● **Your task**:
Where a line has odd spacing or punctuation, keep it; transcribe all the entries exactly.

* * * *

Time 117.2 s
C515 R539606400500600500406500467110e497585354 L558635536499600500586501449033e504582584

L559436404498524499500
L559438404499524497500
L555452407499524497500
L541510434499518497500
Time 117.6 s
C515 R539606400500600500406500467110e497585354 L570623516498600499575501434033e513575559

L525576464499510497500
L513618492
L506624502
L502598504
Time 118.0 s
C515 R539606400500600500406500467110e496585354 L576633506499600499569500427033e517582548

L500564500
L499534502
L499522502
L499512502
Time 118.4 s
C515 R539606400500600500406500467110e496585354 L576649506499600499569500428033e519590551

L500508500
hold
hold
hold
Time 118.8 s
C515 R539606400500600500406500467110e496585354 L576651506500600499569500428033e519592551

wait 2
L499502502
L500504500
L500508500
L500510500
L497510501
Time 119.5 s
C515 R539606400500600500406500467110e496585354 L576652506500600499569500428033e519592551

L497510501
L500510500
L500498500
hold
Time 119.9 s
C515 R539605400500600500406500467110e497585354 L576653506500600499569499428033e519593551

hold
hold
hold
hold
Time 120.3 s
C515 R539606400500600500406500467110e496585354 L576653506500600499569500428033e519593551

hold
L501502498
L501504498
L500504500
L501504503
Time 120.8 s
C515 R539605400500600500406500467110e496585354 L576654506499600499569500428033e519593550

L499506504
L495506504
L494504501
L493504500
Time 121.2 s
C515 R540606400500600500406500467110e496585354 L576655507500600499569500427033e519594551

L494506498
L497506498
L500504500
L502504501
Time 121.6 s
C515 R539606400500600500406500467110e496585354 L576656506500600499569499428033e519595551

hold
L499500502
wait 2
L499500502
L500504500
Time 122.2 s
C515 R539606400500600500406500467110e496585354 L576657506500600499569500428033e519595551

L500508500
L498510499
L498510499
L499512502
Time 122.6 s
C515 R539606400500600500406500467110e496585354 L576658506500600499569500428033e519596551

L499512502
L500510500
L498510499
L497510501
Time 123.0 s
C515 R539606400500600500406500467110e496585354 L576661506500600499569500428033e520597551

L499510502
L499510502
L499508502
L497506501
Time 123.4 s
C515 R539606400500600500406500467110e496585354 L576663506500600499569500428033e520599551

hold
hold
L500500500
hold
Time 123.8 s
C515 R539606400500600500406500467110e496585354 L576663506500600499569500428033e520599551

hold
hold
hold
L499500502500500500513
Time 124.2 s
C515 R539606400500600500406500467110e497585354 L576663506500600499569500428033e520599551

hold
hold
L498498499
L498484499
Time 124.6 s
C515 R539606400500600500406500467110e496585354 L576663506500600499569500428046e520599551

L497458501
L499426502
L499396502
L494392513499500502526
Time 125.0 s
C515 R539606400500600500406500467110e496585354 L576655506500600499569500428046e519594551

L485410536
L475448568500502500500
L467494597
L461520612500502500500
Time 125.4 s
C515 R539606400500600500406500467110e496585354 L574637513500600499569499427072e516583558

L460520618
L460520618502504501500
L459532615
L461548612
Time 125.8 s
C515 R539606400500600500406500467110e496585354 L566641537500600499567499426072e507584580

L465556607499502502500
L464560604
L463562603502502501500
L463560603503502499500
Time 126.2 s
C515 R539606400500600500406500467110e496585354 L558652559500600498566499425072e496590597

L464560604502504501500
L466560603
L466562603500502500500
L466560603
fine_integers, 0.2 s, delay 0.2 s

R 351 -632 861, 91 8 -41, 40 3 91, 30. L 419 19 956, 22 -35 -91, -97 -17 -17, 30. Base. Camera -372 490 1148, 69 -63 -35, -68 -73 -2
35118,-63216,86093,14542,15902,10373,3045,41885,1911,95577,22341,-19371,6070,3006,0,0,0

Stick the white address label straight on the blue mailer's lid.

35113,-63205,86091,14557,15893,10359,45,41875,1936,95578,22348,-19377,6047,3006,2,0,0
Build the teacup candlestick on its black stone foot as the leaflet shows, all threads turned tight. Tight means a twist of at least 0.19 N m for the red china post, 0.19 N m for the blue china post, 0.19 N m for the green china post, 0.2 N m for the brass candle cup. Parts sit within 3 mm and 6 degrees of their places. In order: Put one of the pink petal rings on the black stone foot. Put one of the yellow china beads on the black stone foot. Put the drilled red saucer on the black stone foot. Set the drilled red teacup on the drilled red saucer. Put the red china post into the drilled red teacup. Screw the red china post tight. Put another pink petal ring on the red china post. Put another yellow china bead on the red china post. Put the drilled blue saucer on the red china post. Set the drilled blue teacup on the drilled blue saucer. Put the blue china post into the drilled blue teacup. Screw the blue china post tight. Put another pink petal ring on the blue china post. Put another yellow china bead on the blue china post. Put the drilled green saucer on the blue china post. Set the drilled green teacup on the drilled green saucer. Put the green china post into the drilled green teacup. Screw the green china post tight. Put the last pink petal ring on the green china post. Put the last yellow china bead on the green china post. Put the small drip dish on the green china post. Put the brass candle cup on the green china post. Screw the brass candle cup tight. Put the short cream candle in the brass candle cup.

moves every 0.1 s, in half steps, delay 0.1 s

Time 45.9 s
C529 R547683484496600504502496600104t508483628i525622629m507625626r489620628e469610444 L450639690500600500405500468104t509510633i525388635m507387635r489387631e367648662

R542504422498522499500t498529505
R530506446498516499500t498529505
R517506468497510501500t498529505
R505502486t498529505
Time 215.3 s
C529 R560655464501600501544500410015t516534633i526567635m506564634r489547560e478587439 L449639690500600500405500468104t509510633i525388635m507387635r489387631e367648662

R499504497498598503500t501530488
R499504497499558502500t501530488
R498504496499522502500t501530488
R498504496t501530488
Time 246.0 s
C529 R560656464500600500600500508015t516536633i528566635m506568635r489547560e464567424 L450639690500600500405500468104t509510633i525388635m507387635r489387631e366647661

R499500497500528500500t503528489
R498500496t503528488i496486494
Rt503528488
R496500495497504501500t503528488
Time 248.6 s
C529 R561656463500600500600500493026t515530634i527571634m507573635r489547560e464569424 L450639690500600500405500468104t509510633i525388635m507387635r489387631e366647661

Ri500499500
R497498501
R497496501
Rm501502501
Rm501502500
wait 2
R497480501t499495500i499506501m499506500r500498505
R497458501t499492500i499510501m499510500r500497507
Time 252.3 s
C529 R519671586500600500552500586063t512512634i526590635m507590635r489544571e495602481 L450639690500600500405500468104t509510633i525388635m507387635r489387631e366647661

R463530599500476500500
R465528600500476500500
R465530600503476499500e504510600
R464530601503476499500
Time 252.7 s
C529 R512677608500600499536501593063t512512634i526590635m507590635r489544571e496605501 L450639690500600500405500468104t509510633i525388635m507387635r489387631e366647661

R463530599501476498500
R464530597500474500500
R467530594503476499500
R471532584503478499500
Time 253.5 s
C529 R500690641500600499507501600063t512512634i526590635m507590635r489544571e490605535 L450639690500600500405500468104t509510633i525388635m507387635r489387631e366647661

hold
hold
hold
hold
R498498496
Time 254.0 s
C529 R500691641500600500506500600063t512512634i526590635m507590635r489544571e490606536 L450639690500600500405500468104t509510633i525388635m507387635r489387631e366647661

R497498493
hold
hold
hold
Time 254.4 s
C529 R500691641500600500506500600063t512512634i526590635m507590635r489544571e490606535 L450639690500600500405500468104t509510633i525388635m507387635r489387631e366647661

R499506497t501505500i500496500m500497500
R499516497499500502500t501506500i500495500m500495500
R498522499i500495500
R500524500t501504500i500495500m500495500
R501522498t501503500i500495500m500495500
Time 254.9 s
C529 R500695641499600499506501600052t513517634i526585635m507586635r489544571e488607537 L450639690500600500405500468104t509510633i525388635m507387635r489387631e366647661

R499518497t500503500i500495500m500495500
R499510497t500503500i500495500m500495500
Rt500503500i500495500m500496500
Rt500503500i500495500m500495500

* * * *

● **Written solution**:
Time 117.2 s
C515 R539606400500600500406500467110e497585354 L558635536499600500586501449033e504582584

L559436404498524499500
L559438404499524497500
L555452407499524497500
L541510434499518497500
Time 117.6 s
C515 R539606400500600500406500467110e497585354 L570623516498600499575501434033e513575559

L525576464499510497500
L513618492
L506624502
L502598504
Time 118.0 s
C515 R539606400500600500406500467110e496585354 L576633506499600499569500427033e517582548

L500564500
L499534502
L499522502
L499512502
Time 118.4 s
C515 R539606400500600500406500467110e496585354 L576649506499600499569500428033e519590551

L500508500
hold
hold
hold
Time 118.8 s
C515 R539606400500600500406500467110e496585354 L576651506500600499569500428033e519592551

wait 2
L499502502
L500504500
L500508500
L500510500
L497510501
Time 119.5 s
C515 R539606400500600500406500467110e496585354 L576652506500600499569500428033e519592551

L497510501
L500510500
L500498500
hold
Time 119.9 s
C515 R539605400500600500406500467110e497585354 L576653506500600499569499428033e519593551

hold
hold
hold
hold
Time 120.3 s
C515 R539606400500600500406500467110e496585354 L576653506500600499569500428033e519593551

hold
L501502498
L501504498
L500504500
L501504503
Time 120.8 s
C515 R539605400500600500406500467110e496585354 L576654506499600499569500428033e519593550

L499506504
L495506504
L494504501
L493504500
Time 121.2 s
C515 R540606400500600500406500467110e496585354 L576655507500600499569500427033e519594551

L494506498
L497506498
L500504500
L502504501
Time 121.6 s
C515 R539606400500600500406500467110e496585354 L576656506500600499569499428033e519595551

hold
L499500502
wait 2
L499500502
L500504500
Time 122.2 s
C515 R539606400500600500406500467110e496585354 L576657506500600499569500428033e519595551

L500508500
L498510499
L498510499
L499512502
Time 122.6 s
C515 R539606400500600500406500467110e496585354 L576658506500600499569500428033e519596551

L499512502
L500510500
L498510499
L497510501
Time 123.0 s
C515 R539606400500600500406500467110e496585354 L576661506500600499569500428033e520597551

L499510502
L499510502
L499508502
L497506501
Time 123.4 s
C515 R539606400500600500406500467110e496585354 L576663506500600499569500428033e520599551

hold
hold
L500500500
hold
Time 123.8 s
C515 R539606400500600500406500467110e496585354 L576663506500600499569500428033e520599551

hold
hold
hold
L499500502500500500513
Time 124.2 s
C515 R539606400500600500406500467110e497585354 L576663506500600499569500428033e520599551

hold
hold
L498498499
L498484499
Time 124.6 s
C515 R539606400500600500406500467110e496585354 L576663506500600499569500428046e520599551

L497458501
L499426502
L499396502
L494392513499500502526
Time 125.0 s
C515 R539606400500600500406500467110e496585354 L576655506500600499569500428046e519594551

L485410536
L475448568500502500500
L467494597
L461520612500502500500
Time 125.4 s
C515 R539606400500600500406500467110e496585354 L574637513500600499569499427072e516583558

L460520618
L460520618502504501500
L459532615
L461548612
Time 125.8 s
C515 R539606400500600500406500467110e496585354 L566641537500600499567499426072e507584580

L465556607499502502500
L464560604
L463562603502502501500
L463560603503502499500
Time 126.2 s
C515 R539606400500600500406500467110e496585354 L558652559500600498566499425072e496590597

L464560604502504501500
L466560603
L466562603500502500500
L466560603
fine_integers, 0.2 s, delay 0.2 s

R 351 -632 861, 91 8 -41, 40 3 91, 30. L 419 19 956, 22 -35 -91, -97 -17 -17, 30. Base. Camera -372 490 1148, 69 -63 -35, -68 -73 -2
35118,-63216,86093,14542,15902,10373,3045,41885,1911,95577,22341,-19371,6070,3006,0,0,0

Stick the white address label straight on the blue mailer's lid.

35113,-63205,86091,14557,15893,10359,45,41875,1936,95578,22348,-19377,6047,3006,2,0,0
Build the teacup candlestick on its black stone foot as the leaflet shows, all threads turned tight. Tight means a twist of at least 0.19 N m for the red china post, 0.19 N m for the blue china post, 0.19 N m for the green china post, 0.2 N m for the brass candle cup. Parts sit within 3 mm and 6 degrees of their places. In order: Put one of the pink petal rings on the black stone foot. Put one of the yellow china beads on the black stone foot. Put the drilled red saucer on the black stone foot. Set the drilled red teacup on the drilled red saucer. Put the red china post into the drilled red teacup. Screw the red china post tight. Put another pink petal ring on the red china post. Put another yellow china bead on the red china post. Put the drilled blue saucer on the red china post. Set the drilled blue teacup on the drilled blue saucer. Put the blue china post into the drilled blue teacup. Screw the blue china post tight. Put another pink petal ring on the blue china post. Put another yellow china bead on the blue china post. Put the drilled green saucer on the blue china post. Set the drilled green teacup on the drilled green saucer. Put the green china post into the drilled green teacup. Screw the green china post tight. Put the last pink petal ring on the green china post. Put the last yellow china bead on the green china post. Put the small drip dish on the green china post. Put the brass candle cup on the green china post. Screw the brass candle cup tight. Put the short cream candle in the brass candle cup.

moves every 0.1 s, in half steps, delay 0.1 s

Time 45.9 s
C529 R547683484496600504502496600104t508483628i525622629m507625626r489620628e469610444 L450639690500600500405500468104t509510633i525388635m507387635r489387631e367648662

R542504422498522499500t498529505
R530506446498516499500t498529505
R517506468497510501500t498529505
R505502486t498529505
Time 215.3 s
C529 R560655464501600501544500410015t516534633i526567635m506564634r489547560e478587439 L449639690500600500405500468104t509510633i525388635m507387635r489387631e367648662

R499504497498598503500t501530488
R499504497499558502500t501530488
R498504496499522502500t501530488
R498504496t501530488
Time 246.0 s
C529 R560656464500600500600500508015t516536633i528566635m506568635r489547560e464567424 L450639690500600500405500468104t509510633i525388635m507387635r489387631e366647661

R499500497500528500500t503528489
R498500496t503528488i496486494
Rt503528488
R496500495497504501500t503528488
Time 248.6 s
C529 R561656463500600500600500493026t515530634i527571634m507573635r489547560e464569424 L450639690500600500405500468104t509510633i525388635m507387635r489387631e366647661

Ri500499500
R497498501
R497496501
Rm501502501
Rm501502500
wait 2
R497480501t499495500i499506501m499506500r500498505
R497458501t499492500i499510501m499510500r500497507
Time 252.3 s
C529 R519671586500600500552500586063t512512634i526590635m507590635r489544571e495602481 L450639690500600500405500468104t509510633i525388635m507387635r489387631e366647661

R463530599500476500500
R465528600500476500500
R465530600503476499500e504510600
R464530601503476499500
Time 252.7 s
C529 R512677608500600499536501593063t512512634i526590635m507590635r489544571e496605501 L450639690500600500405500468104t509510633i525388635m507387635r489387631e366647661

R463530599501476498500
R464530597500474500500
R467530594503476499500
R471532584503478499500
Time 253.5 s
C529 R500690641500600499507501600063t512512634i526590635m507590635r489544571e490605535 L450639690500600500405500468104t509510633i525388635m507387635r489387631e366647661

hold
hold
hold
hold
R498498496
Time 254.0 s
C529 R500691641500600500506500600063t512512634i526590635m507590635r489544571e490606536 L450639690500600500405500468104t509510633i525388635m507387635r489387631e366647661

R497498493
hold
hold
hold
Time 254.4 s
C529 R500691641500600500506500600063t512512634i526590635m507590635r489544571e490606535 L450639690500600500405500468104t509510633i525388635m507387635r489387631e366647661

R499506497t501505500i500496500m500497500
R499516497499500502500t501506500i500495500m500495500
R498522499i500495500
R500524500t501504500i500495500m500495500
R501522498t501503500i500495500m500495500
Time 254.9 s
C529 R500695641499600499506501600052t513517634i526585635m507586635r489544571e488607537 L450639690500600500405500468104t509510633i525388635m507387635r489387631e366647661

R499518497t500503500i500495500m500495500
R499510497t500503500i500495500m500495500
Rt500503500i500495500m500496500
Rt500503500i500495500m500495500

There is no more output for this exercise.